Learning from lavender, part 1

I moved into the flat in Prague in mid-June, when the lavender was just starting to bloom. This meant bees. Every day, more and more bees. They came before dawn and lingered past dusk, so absorbed in their rounds of pole vaulting from stalk to stalk that they were utterly indifferent to my presence. I started pulling up a chair just to sit and watch them. I was able to get so close that I could make out the differences in their markings. I almost felt like I could reach out and stroke their furry little bodies. What amazing creatures! How could such tubby teddy bears get aloft on those tiny glass wings? And fly real distances? The more I watched, the more I marvelled. There was something happening between the bees and the lavender that went beyond the word “pollinating”. To me it seemed like a conversation in a foreign language. I couldn’t quite make out the words, but they were definitely talking about something.

Learning from lavender, part 2

Herbalists often say, “The plants are our teachers.” My experience of that has been that certain plants provide pretty specific things in the way of knowledge, and they also offer a kind of support to help us learn. Lavender, for example, has been very patient with me.

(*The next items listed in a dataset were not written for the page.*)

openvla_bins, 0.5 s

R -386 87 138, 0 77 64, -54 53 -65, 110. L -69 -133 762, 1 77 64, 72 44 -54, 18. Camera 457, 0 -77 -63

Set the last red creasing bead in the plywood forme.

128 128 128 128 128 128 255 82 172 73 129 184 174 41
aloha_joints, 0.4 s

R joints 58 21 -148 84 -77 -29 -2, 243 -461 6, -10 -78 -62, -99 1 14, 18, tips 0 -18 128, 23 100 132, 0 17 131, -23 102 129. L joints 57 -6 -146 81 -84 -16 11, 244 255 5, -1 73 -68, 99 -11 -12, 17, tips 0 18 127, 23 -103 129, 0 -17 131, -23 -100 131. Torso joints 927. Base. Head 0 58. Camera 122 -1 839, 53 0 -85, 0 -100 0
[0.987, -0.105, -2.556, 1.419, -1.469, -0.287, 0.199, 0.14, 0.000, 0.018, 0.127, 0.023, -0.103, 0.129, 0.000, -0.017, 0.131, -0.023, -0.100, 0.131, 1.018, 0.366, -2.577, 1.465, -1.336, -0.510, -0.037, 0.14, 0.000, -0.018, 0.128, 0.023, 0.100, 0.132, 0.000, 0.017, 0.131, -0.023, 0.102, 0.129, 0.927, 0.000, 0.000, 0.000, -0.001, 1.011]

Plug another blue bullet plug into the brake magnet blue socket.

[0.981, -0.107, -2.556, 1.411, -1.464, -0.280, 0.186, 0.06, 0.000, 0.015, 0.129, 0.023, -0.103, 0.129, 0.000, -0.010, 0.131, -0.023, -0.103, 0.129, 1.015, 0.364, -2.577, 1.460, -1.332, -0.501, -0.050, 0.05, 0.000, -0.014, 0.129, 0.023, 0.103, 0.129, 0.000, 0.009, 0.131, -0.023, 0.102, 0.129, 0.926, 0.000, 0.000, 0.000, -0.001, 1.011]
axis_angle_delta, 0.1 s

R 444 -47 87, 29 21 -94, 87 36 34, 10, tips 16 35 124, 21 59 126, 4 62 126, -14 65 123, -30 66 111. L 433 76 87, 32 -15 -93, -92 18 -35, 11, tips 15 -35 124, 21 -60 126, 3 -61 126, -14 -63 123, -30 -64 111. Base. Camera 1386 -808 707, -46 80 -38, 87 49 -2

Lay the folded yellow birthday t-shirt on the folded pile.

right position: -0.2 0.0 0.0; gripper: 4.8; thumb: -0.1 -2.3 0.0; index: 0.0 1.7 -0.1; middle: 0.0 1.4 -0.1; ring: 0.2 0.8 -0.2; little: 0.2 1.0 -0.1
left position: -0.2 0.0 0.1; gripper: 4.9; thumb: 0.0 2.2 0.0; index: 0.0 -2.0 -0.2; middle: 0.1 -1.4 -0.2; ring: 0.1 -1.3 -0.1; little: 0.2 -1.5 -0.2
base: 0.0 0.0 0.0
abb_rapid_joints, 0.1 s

Let’s recap the journey so far. First I find the studio in Prague which was basically like a sofa bed in a field of lavender. And I’m like, “Ok, this is not a bad way to spend a pandemic”, I hang out with the bees and dry a few lavender bundles, but after a year I move to Berlin. Now we come to the current part of the story.

In Berlin, after searching for a flat for the better part of six months, I finally find a furnished long-term sublet. And what I discover this time on the day that I move in is that the bathroom is painted purple, and has big pictures of lavender fields hanging on the walls.

I noticed this, of course, but I didn’t make the real a-ha connection until later.

It was only after I started my new job, a stressful corporate gig, and began getting headaches every day (and not being able to sleep at night) that I turned to her for help. And she has really come through. Rubbing lavender essential oil on the soles of my feet is now the best way for me to turn off my overthinking mind before bed. Also, I started taking a lavender-vitamin B12 supplement called “Stomach-Head-Relax” in German that seems to be the only thing that wards off my tension headaches from work.


Lavender's life lessons

When summer arrived, I bought a lavender plant for my balcony. One evening, I found myself singing songs from my childhood as I let her fuzzy stalks tickle my face. And that’s when all of lavender’s lessons came together into one big epiphany for yours truly.


It’s not just that she smells fresh and clean: she has the spaciousness and cool of a fresh breeze. She clears out mental messiness and emotional heaviness as well as dirt and germs. Most of all, she reminds me to lighten up and keep things simple.


Lavender says: Be present for your life - live through the body not the mind. Find joy in little moments. Remember we are all connected.